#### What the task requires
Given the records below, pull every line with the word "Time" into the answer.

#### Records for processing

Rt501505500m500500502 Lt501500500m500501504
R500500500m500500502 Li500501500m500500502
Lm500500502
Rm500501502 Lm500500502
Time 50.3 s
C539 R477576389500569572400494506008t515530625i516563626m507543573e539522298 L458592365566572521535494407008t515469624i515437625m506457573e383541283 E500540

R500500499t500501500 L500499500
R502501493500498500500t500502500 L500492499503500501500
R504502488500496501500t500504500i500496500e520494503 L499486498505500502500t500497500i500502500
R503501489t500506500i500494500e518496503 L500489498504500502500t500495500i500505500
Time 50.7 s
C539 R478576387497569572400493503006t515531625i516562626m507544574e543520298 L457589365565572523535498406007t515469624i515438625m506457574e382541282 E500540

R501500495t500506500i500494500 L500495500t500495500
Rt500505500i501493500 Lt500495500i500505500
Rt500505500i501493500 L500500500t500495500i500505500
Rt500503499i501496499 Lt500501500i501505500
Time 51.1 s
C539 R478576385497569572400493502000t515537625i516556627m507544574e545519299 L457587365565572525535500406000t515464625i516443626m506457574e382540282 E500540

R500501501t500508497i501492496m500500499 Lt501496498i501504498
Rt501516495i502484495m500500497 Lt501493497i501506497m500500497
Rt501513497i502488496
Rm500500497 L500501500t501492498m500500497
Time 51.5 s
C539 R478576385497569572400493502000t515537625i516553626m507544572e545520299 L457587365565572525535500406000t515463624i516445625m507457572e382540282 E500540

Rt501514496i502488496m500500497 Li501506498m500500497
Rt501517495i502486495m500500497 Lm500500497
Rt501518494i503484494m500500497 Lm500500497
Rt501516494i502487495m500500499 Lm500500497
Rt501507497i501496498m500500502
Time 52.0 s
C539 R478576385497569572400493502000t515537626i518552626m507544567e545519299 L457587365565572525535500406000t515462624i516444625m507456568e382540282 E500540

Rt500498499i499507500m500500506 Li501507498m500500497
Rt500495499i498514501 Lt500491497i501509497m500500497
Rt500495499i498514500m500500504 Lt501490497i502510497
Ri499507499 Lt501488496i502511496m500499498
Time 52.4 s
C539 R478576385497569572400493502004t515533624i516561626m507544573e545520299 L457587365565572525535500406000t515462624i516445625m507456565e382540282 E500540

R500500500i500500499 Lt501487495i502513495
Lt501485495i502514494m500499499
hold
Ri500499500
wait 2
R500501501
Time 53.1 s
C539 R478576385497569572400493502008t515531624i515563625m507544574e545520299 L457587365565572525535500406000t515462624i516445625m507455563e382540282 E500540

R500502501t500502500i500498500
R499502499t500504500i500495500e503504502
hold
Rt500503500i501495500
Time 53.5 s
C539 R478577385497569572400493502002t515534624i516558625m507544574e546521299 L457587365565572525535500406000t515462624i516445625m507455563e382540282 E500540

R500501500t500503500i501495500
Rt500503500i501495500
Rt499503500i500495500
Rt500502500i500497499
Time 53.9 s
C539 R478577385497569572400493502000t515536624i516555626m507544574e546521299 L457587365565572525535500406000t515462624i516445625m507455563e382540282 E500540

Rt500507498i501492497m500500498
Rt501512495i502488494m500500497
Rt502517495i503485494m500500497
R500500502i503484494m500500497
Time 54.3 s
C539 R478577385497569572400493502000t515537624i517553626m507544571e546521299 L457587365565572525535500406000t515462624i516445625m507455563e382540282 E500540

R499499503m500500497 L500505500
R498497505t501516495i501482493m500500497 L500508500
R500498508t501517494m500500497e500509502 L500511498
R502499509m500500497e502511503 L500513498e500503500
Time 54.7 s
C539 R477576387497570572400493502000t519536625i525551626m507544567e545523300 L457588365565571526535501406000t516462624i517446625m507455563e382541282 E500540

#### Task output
Time 50.3 s
Time 50.7 s
Time 51.1 s
Time 51.5 s
Time 52.0 s
Time 52.4 s
Time 53.1 s
Time 53.5 s
Time 53.9 s
Time 54.3 s
Time 54.7 s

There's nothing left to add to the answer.